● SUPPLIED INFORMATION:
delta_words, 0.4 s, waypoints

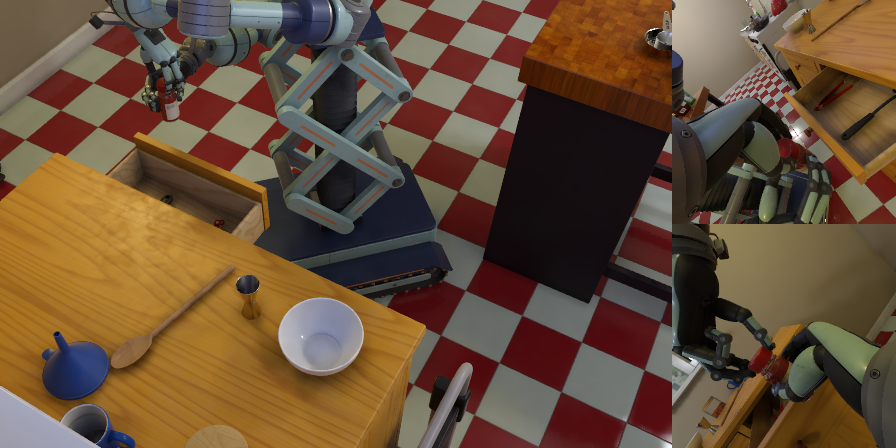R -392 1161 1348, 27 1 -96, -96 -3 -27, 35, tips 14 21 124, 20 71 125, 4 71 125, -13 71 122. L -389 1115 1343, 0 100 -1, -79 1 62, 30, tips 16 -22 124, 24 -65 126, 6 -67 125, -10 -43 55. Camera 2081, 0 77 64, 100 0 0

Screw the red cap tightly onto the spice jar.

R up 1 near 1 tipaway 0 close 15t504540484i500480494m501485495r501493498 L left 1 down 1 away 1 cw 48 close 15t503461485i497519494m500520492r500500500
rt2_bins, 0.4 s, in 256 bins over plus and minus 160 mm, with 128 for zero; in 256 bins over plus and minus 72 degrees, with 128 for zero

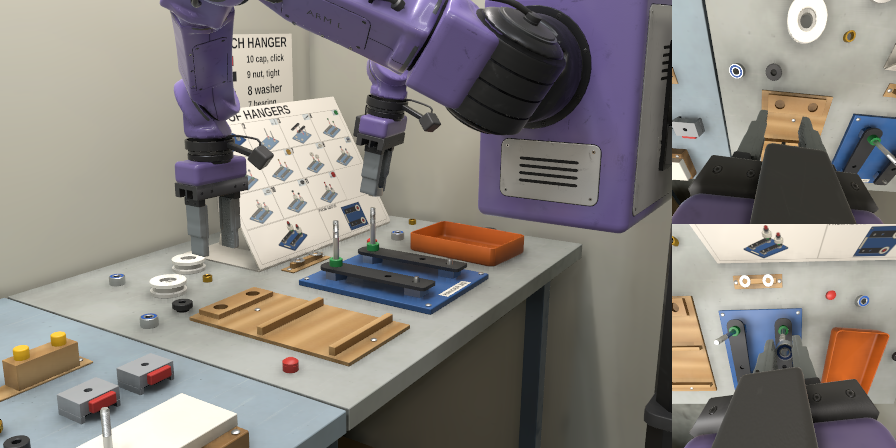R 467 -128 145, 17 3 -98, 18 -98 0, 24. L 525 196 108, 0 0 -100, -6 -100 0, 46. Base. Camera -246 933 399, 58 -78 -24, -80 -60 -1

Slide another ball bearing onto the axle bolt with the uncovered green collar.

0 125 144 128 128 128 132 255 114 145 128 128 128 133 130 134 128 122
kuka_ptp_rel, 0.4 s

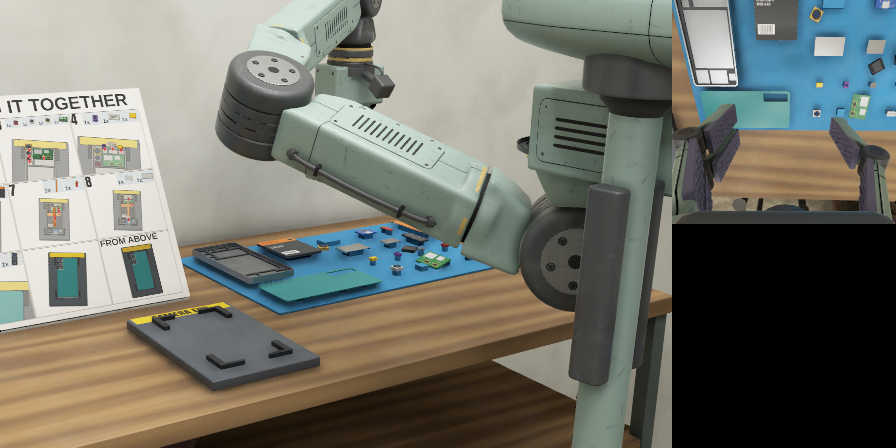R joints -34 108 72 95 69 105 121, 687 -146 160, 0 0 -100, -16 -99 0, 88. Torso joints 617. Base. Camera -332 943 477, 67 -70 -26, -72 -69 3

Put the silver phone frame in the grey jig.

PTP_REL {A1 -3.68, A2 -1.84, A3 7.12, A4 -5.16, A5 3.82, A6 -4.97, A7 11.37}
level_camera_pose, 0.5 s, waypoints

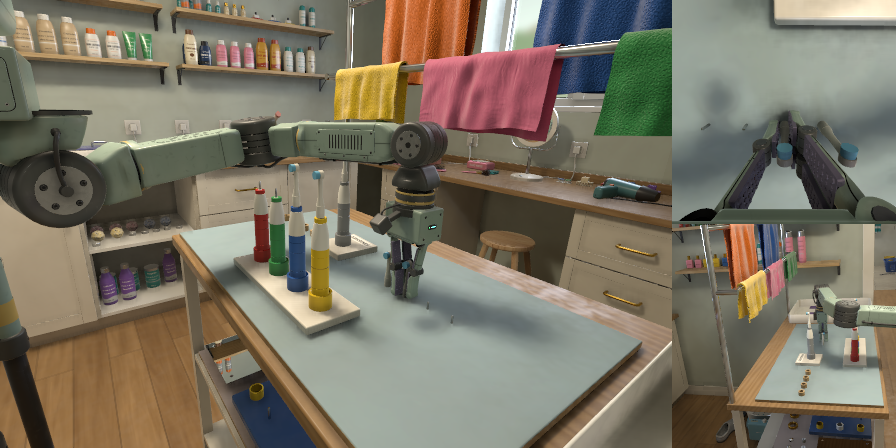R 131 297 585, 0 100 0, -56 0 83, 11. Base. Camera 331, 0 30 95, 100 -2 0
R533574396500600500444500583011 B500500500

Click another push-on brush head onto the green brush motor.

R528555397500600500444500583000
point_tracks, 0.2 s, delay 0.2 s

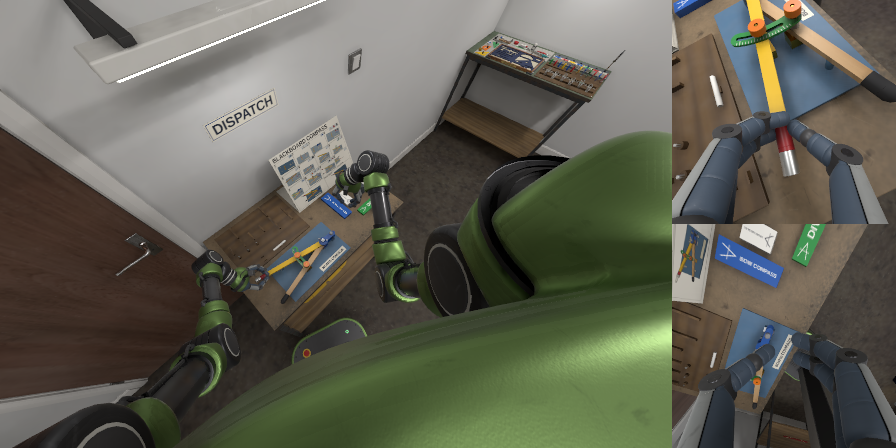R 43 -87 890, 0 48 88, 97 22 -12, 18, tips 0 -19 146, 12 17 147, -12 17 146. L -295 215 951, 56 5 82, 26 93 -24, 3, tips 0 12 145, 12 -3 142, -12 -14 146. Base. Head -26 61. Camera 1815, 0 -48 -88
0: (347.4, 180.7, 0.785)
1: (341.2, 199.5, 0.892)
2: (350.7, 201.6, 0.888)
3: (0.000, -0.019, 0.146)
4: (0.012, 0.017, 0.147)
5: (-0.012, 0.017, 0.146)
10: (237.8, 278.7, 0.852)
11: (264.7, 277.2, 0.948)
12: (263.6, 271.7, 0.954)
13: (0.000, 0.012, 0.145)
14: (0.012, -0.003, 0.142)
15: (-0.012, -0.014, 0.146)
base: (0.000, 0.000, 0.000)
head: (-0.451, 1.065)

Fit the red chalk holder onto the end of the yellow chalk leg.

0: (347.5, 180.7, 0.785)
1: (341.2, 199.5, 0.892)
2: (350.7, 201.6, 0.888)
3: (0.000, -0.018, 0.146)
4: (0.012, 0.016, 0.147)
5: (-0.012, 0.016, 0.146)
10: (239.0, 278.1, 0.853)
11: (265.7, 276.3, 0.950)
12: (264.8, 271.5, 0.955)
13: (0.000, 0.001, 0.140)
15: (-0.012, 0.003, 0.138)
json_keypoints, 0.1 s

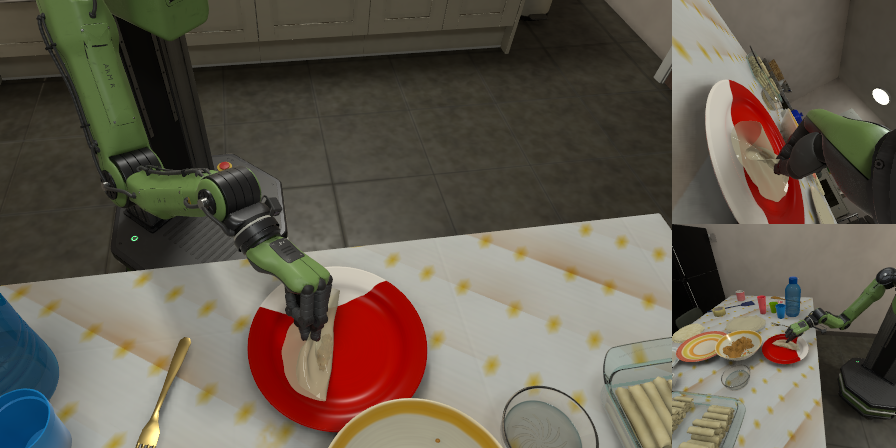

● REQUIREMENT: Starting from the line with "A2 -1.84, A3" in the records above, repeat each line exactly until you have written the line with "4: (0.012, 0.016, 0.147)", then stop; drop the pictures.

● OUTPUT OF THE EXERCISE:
PTP_REL {A1 -3.68, A2 -1.84, A3 7.12, A4 -5.16, A5 3.82, A6 -4.97, A7 11.37}
level_camera_pose, 0.5 s, waypoints

R 131 297 585, 0 100 0, -56 0 83, 11. Base. Camera 331, 0 30 95, 100 -2 0
R533574396500600500444500583011 B500500500

Click another push-on brush head onto the green brush motor.

R528555397500600500444500583000
point_tracks, 0.2 s, delay 0.2 s

R 43 -87 890, 0 48 88, 97 22 -12, 18, tips 0 -19 146, 12 17 147, -12 17 146. L -295 215 951, 56 5 82, 26 93 -24, 3, tips 0 12 145, 12 -3 142, -12 -14 146. Base. Head -26 61. Camera 1815, 0 -48 -88
0: (347.4, 180.7, 0.785)
1: (341.2, 199.5, 0.892)
2: (350.7, 201.6, 0.888)
3: (0.000, -0.019, 0.146)
4: (0.012, 0.017, 0.147)
5: (-0.012, 0.017, 0.146)
10: (237.8, 278.7, 0.852)
11: (264.7, 277.2, 0.948)
12: (263.6, 271.7, 0.954)
13: (0.000, 0.012, 0.145)
14: (0.012, -0.003, 0.142)
15: (-0.012, -0.014, 0.146)
base: (0.000, 0.000, 0.000)
head: (-0.451, 1.065)

Fit the red chalk holder onto the end of the yellow chalk leg.

0: (347.5, 180.7, 0.785)
1: (341.2, 199.5, 0.892)
2: (350.7, 201.6, 0.888)
3: (0.000, -0.018, 0.146)
4: (0.012, 0.016, 0.147)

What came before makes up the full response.